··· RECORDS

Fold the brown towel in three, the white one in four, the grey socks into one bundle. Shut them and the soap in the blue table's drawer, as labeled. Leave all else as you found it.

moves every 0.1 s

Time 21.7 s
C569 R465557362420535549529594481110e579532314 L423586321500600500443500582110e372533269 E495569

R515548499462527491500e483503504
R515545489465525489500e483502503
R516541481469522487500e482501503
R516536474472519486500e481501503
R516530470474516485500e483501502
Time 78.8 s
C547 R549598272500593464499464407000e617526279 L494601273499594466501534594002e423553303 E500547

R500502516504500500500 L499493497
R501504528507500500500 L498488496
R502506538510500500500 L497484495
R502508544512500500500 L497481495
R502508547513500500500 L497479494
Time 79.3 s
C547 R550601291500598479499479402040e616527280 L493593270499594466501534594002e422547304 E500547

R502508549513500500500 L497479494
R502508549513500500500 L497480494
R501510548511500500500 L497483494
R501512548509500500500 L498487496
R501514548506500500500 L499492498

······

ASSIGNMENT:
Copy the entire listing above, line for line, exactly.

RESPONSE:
Fold the brown towel in three, the white one in four, the grey socks into one bundle. Shut them and the soap in the blue table's drawer, as labeled. Leave all else as you found it.

moves every 0.1 s

Time 21.7 s
C569 R465557362420535549529594481110e579532314 L423586321500600500443500582110e372533269 E495569

R515548499462527491500e483503504
R515545489465525489500e483502503
R516541481469522487500e482501503
R516536474472519486500e481501503
R516530470474516485500e483501502
Time 78.8 s
C547 R549598272500593464499464407000e617526279 L494601273499594466501534594002e423553303 E500547

R500502516504500500500 L499493497
R501504528507500500500 L498488496
R502506538510500500500 L497484495
R502508544512500500500 L497481495
R502508547513500500500 L497479494
Time 79.3 s
C547 R550601291500598479499479402040e616527280 L493593270499594466501534594002e422547304 E500547

R502508549513500500500 L497479494
R502508549513500500500 L497480494
R501510548511500500500 L497483494
R501512548509500500500 L498487496
R501514548506500500500 L499492498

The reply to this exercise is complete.